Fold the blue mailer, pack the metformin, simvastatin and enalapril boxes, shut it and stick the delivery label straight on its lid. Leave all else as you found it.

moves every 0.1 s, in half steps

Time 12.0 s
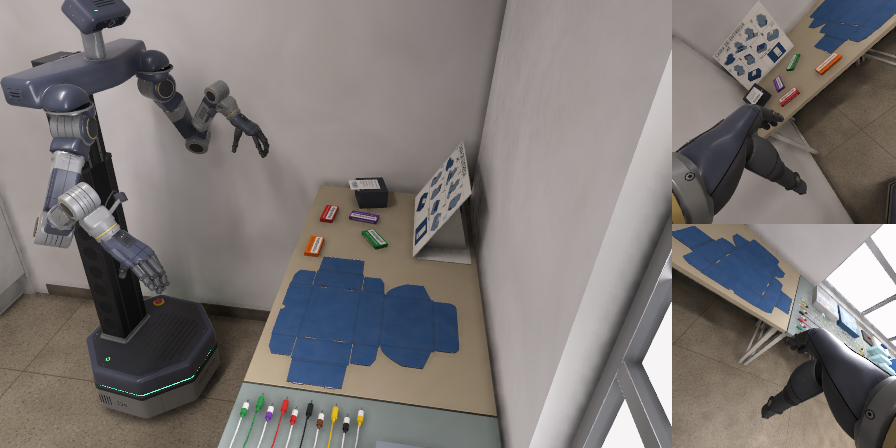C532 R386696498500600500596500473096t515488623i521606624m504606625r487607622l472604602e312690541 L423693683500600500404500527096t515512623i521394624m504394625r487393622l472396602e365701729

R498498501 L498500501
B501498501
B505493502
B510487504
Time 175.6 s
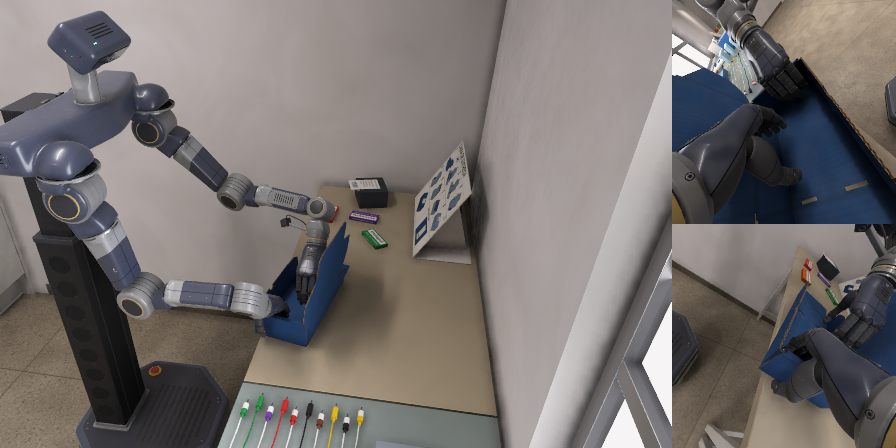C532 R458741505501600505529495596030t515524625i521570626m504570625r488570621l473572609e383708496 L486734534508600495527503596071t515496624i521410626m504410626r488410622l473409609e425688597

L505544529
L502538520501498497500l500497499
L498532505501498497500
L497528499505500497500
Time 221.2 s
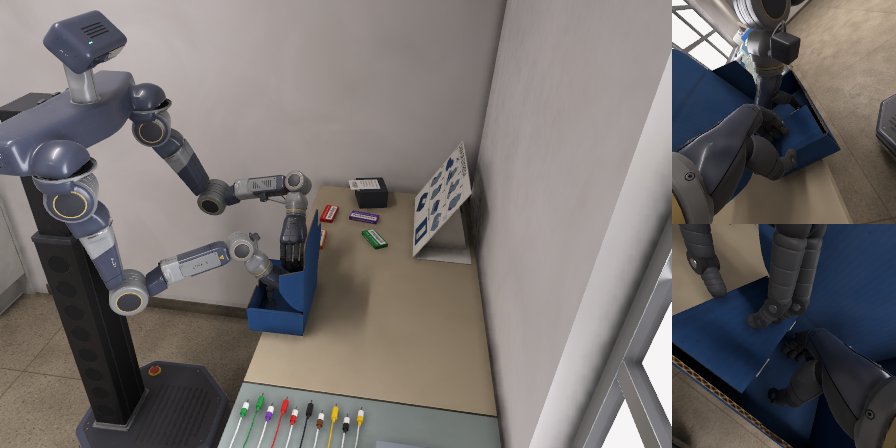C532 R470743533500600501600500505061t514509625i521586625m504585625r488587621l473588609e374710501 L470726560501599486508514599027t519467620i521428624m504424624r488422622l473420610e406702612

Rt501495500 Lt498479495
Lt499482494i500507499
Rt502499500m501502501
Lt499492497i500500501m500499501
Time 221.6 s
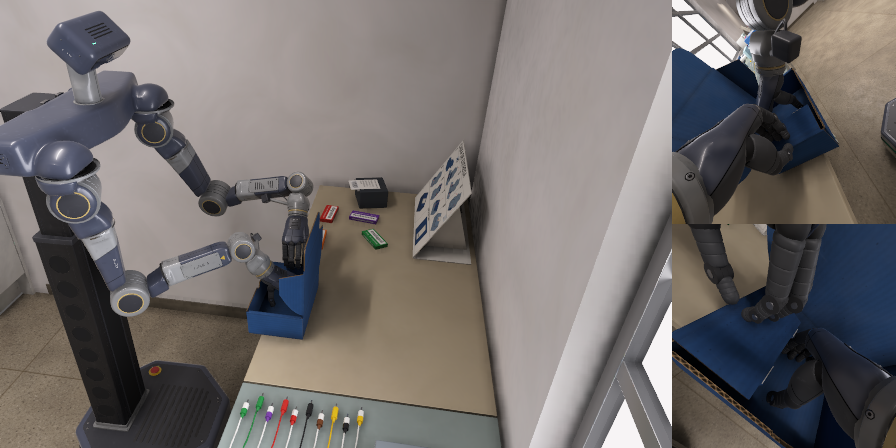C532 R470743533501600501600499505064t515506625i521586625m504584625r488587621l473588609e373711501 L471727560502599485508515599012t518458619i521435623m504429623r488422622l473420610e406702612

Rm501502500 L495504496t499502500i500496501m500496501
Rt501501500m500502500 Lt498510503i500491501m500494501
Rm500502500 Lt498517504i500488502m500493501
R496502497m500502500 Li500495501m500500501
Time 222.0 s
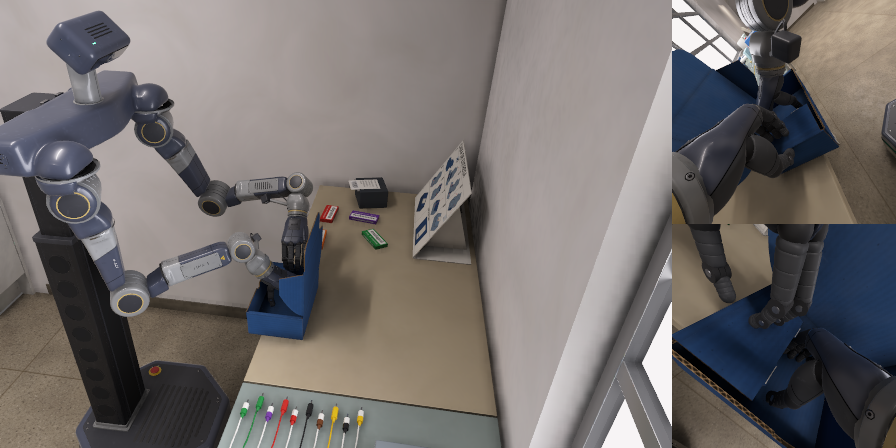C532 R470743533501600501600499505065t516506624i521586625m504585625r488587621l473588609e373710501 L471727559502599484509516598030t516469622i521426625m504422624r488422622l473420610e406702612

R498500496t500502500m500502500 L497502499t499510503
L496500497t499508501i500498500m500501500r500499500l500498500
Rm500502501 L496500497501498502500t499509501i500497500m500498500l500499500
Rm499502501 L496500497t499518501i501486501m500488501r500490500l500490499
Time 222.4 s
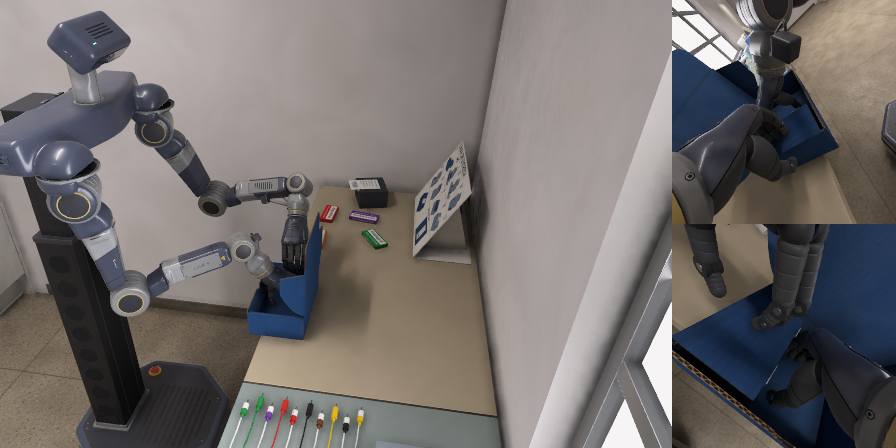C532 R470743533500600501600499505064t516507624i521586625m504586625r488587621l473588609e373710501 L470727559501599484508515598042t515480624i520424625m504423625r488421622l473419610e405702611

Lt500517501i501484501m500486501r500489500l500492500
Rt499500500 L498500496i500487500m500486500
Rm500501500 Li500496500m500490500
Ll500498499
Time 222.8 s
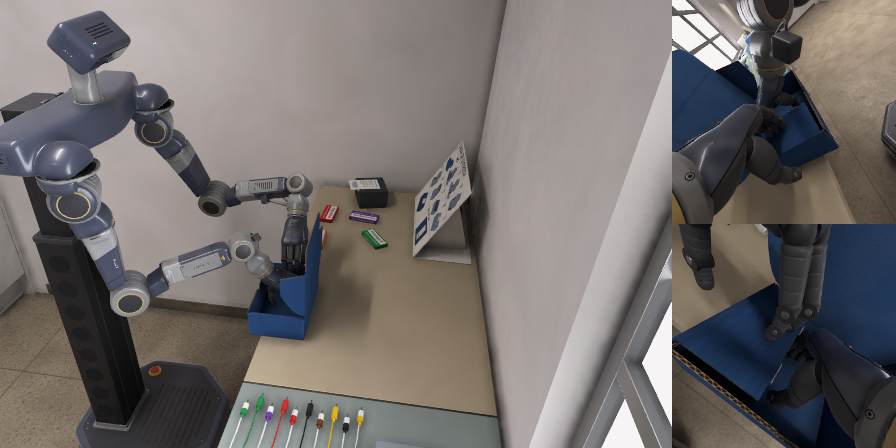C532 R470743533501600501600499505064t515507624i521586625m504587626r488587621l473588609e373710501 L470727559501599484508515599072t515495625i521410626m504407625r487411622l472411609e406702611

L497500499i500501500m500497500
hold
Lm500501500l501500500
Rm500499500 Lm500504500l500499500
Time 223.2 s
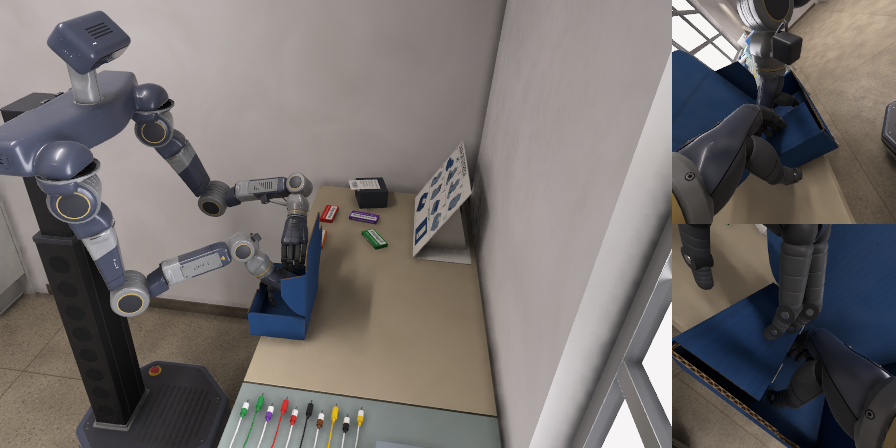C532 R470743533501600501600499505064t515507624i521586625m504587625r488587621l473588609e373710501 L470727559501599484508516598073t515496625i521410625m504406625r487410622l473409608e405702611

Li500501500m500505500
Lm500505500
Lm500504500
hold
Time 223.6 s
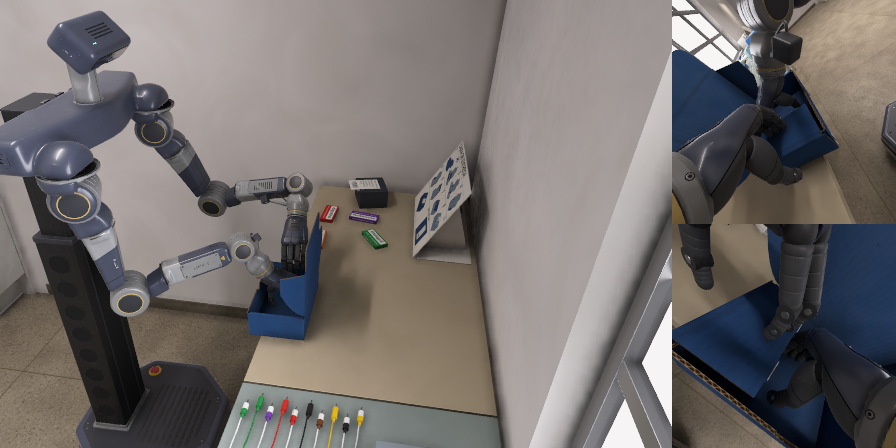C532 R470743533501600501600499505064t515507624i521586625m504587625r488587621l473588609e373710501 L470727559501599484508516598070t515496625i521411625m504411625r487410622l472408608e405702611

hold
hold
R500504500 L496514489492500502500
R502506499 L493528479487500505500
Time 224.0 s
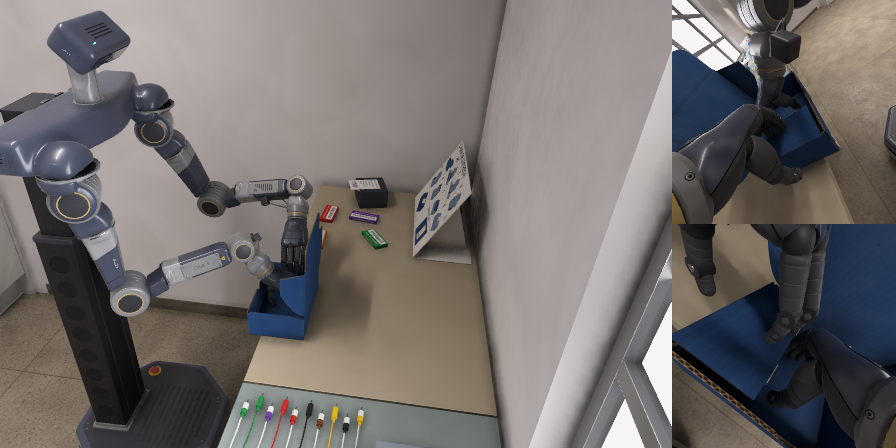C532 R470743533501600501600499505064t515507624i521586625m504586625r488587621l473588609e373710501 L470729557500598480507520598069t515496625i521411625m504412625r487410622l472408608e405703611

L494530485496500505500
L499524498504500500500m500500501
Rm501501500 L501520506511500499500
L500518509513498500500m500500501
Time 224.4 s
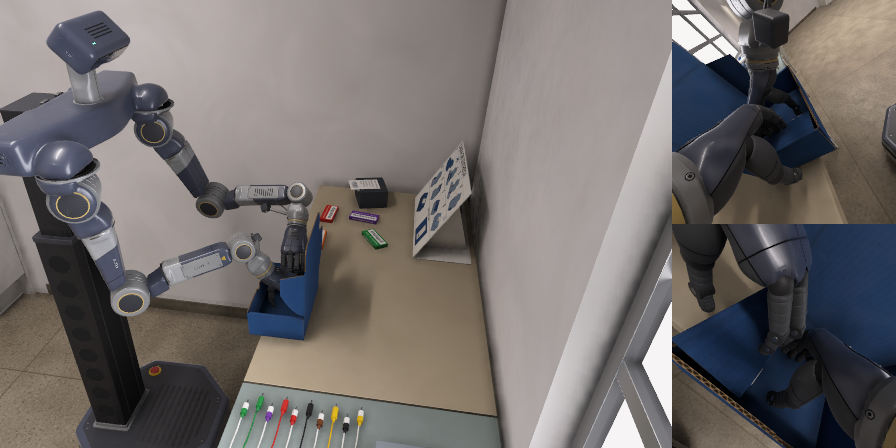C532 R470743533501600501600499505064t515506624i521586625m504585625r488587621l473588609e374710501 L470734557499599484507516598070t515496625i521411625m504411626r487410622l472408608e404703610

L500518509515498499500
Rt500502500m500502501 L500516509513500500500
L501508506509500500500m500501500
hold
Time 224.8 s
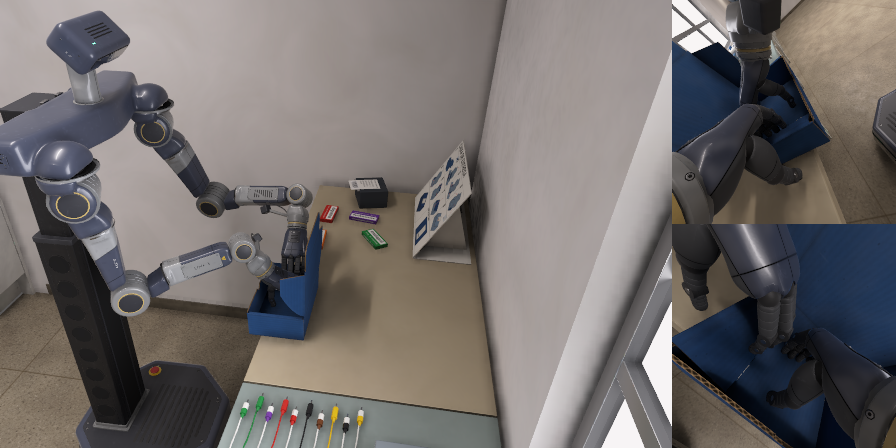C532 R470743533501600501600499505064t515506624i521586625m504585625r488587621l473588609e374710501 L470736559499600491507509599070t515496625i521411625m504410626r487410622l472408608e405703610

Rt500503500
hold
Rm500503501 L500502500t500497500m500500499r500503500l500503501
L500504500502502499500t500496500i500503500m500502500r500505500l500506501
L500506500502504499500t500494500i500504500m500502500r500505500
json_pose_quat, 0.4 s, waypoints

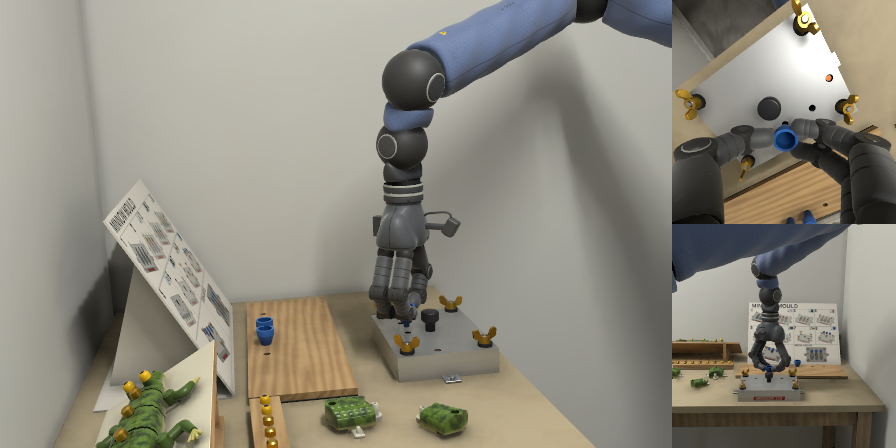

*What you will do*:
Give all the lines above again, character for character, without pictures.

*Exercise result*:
Fold the blue mailer, pack the metformin, simvastatin and enalapril boxes, shut it and stick the delivery label straight on its lid. Leave all else as you found it.

moves every 0.1 s, in half steps

Time 12.0 s
C532 R386696498500600500596500473096t515488623i521606624m504606625r487607622l472604602e312690541 L423693683500600500404500527096t515512623i521394624m504394625r487393622l472396602e365701729

R498498501 L498500501
B501498501
B505493502
B510487504
Time 175.6 s
C532 R458741505501600505529495596030t515524625i521570626m504570625r488570621l473572609e383708496 L486734534508600495527503596071t515496624i521410626m504410626r488410622l473409609e425688597

L505544529
L502538520501498497500l500497499
L498532505501498497500
L497528499505500497500
Time 221.2 s
C532 R470743533500600501600500505061t514509625i521586625m504585625r488587621l473588609e374710501 L470726560501599486508514599027t519467620i521428624m504424624r488422622l473420610e406702612

Rt501495500 Lt498479495
Lt499482494i500507499
Rt502499500m501502501
Lt499492497i500500501m500499501
Time 221.6 s
C532 R470743533501600501600499505064t515506625i521586625m504584625r488587621l473588609e373711501 L471727560502599485508515599012t518458619i521435623m504429623r488422622l473420610e406702612

Rm501502500 L495504496t499502500i500496501m500496501
Rt501501500m500502500 Lt498510503i500491501m500494501
Rm500502500 Lt498517504i500488502m500493501
R496502497m500502500 Li500495501m500500501
Time 222.0 s
C532 R470743533501600501600499505065t516506624i521586625m504585625r488587621l473588609e373710501 L471727559502599484509516598030t516469622i521426625m504422624r488422622l473420610e406702612

R498500496t500502500m500502500 L497502499t499510503
L496500497t499508501i500498500m500501500r500499500l500498500
Rm500502501 L496500497501498502500t499509501i500497500m500498500l500499500
Rm499502501 L496500497t499518501i501486501m500488501r500490500l500490499
Time 222.4 s
C532 R470743533500600501600499505064t516507624i521586625m504586625r488587621l473588609e373710501 L470727559501599484508515598042t515480624i520424625m504423625r488421622l473419610e405702611

Lt500517501i501484501m500486501r500489500l500492500
Rt499500500 L498500496i500487500m500486500
Rm500501500 Li500496500m500490500
Ll500498499
Time 222.8 s
C532 R470743533501600501600499505064t515507624i521586625m504587626r488587621l473588609e373710501 L470727559501599484508515599072t515495625i521410626m504407625r487411622l472411609e406702611

L497500499i500501500m500497500
hold
Lm500501500l501500500
Rm500499500 Lm500504500l500499500
Time 223.2 s
C532 R470743533501600501600499505064t515507624i521586625m504587625r488587621l473588609e373710501 L470727559501599484508516598073t515496625i521410625m504406625r487410622l473409608e405702611

Li500501500m500505500
Lm500505500
Lm500504500
hold
Time 223.6 s
C532 R470743533501600501600499505064t515507624i521586625m504587625r488587621l473588609e373710501 L470727559501599484508516598070t515496625i521411625m504411625r487410622l472408608e405702611

hold
hold
R500504500 L496514489492500502500
R502506499 L493528479487500505500
Time 224.0 s
C532 R470743533501600501600499505064t515507624i521586625m504586625r488587621l473588609e373710501 L470729557500598480507520598069t515496625i521411625m504412625r487410622l472408608e405703611

L494530485496500505500
L499524498504500500500m500500501
Rm501501500 L501520506511500499500
L500518509513498500500m500500501
Time 224.4 s
C532 R470743533501600501600499505064t515506624i521586625m504585625r488587621l473588609e374710501 L470734557499599484507516598070t515496625i521411625m504411626r487410622l472408608e404703610

L500518509515498499500
Rt500502500m500502501 L500516509513500500500
L501508506509500500500m500501500
hold
Time 224.8 s
C532 R470743533501600501600499505064t515506624i521586625m504585625r488587621l473588609e374710501 L470736559499600491507509599070t515496625i521411625m504410626r487410622l472408608e405703610

Rt500503500
hold
Rm500503501 L500502500t500497500m500500499r500503500l500503501
L500504500502502499500t500496500i500503500m500502500r500505500l500506501
L500506500502504499500t500494500i500504500m500502500r500505500
json_pose_quat, 0.4 s, waypoints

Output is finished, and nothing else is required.